The puzzle is the subject of a study led by Dartmouth College assistant professor of geography Jonathan Winter.
He started digging into the Midwest while working on his PhD.
“There are only a couple of regions around the world that have not seen a significant increase in temperature due to climate change. And the Midwestern U.S. just happens to be one of them. And then when we look at the model projections, we see that yes, in fact, if we look out into the future, all of our models are forecasting an increase in temperature,” Winter says.
Winter says focusing on soil moisture proved to be an important tool for his study.
“One of the key differentiators of this study is that we were looking at soil moisture. Soil moisture is a good measurement of climate change impacts on agriculture because that’s what a plant cares about, how much water do I have access to in the soil order to grow and transpire,” Winter adds, "the reason why we feel confident looking at soil moisture is because we focused in on the state of Illinois which has a great three-decade-long data set, where they’ve been collecting soil moisture observations from around the state."
The Illinois State Water Survey based at the University of Illinois Champaign-Urbana collects the data.
He says more accurate projections will be critical because of the Midwest’s importance as an agricultural hub.
Winter says while in many part of the globe, scientists have a better idea whether soil moisture is likely to rise or fall, his Midwest research reveals uncertainty “some of the models predict we’re going to see an increase in soil moisture and others predict we’re going to see a decrease.”
Winter says the point of his study is to highlight the uncertainty.

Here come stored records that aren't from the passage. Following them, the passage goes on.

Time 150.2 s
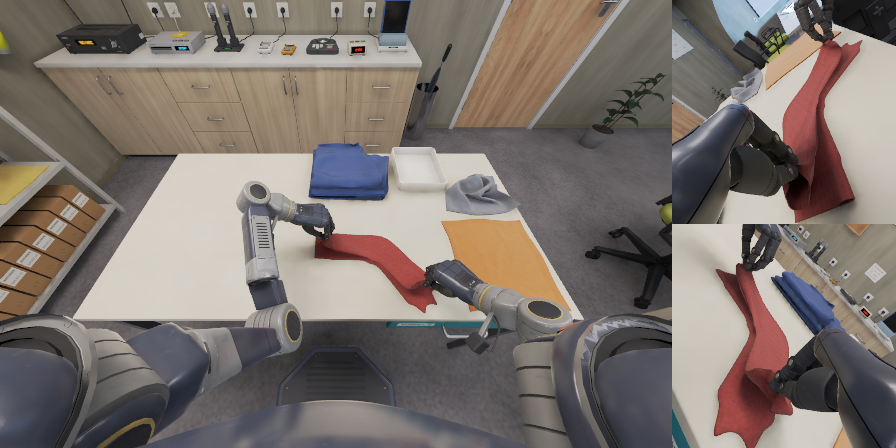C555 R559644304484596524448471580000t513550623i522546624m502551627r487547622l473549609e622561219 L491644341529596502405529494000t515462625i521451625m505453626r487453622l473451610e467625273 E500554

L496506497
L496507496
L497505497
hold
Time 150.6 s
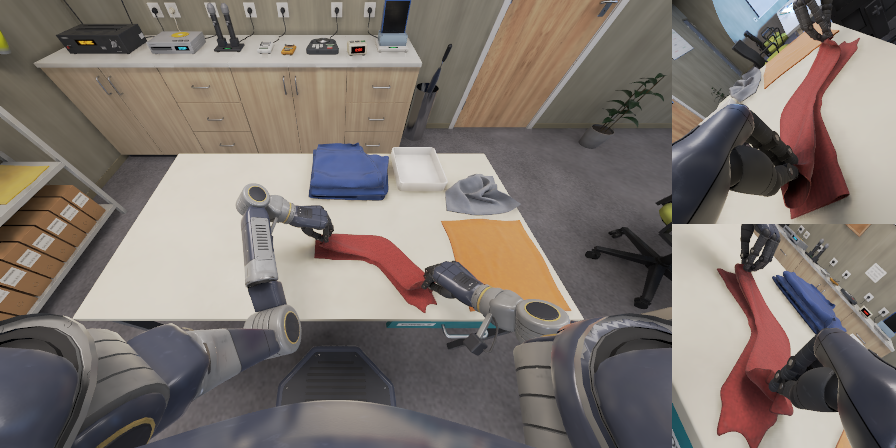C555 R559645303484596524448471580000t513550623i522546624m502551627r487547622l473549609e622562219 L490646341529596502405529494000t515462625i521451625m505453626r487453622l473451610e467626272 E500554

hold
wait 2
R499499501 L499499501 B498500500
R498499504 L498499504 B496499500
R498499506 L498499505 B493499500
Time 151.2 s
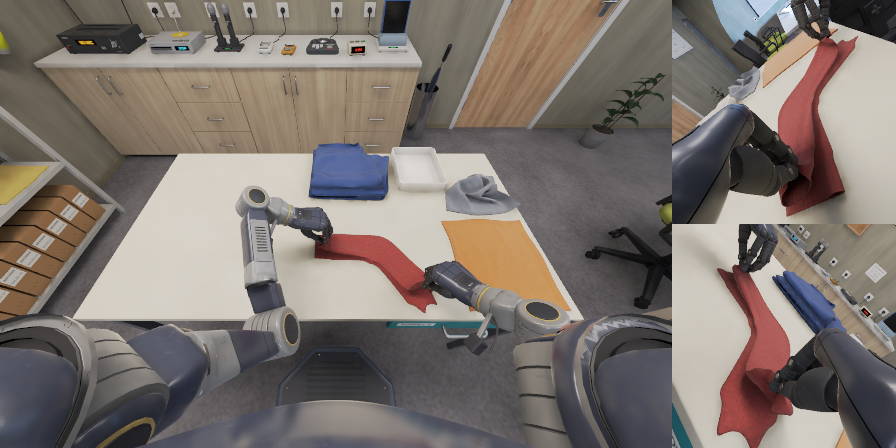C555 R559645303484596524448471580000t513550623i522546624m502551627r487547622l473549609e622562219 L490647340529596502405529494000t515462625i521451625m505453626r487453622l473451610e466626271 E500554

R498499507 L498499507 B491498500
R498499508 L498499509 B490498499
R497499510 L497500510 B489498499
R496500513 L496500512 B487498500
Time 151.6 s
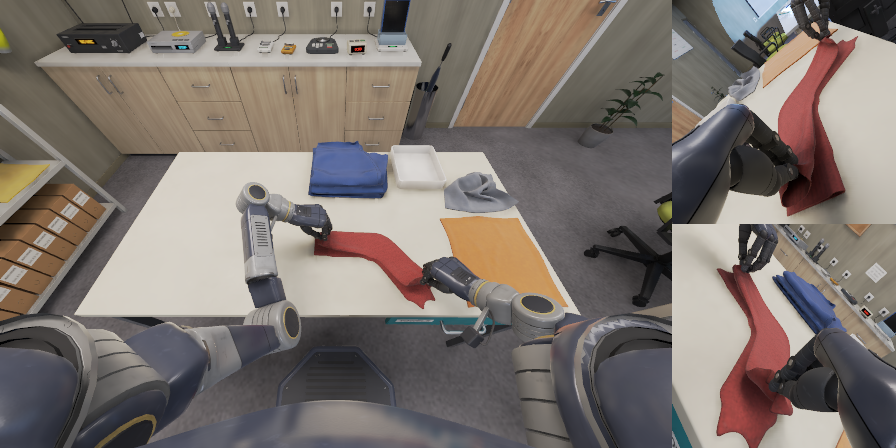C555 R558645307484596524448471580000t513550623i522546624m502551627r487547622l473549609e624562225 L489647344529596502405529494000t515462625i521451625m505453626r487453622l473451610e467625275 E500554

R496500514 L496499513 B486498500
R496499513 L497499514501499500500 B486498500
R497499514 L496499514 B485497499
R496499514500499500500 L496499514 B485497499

“So we’re going to try to track this back to the atmospheric phenomenon that are driving it and see if we can’t explain better why we have this lack of warming and have that inform how we think about our future projections,” he says.
Winter says while the Midwest’s unique “warming hole” is yet to be fully understood, global climate change is not in question.
“The average global temperature is warming, and in fact NOAA has just released numbers for January-April temperature and 2015 is the hottest start to the year on record, Winter says.
He says we’re poised to experience record-breaking heat around the globe this year.
Winter’s study appears in the journal Water Resources Research.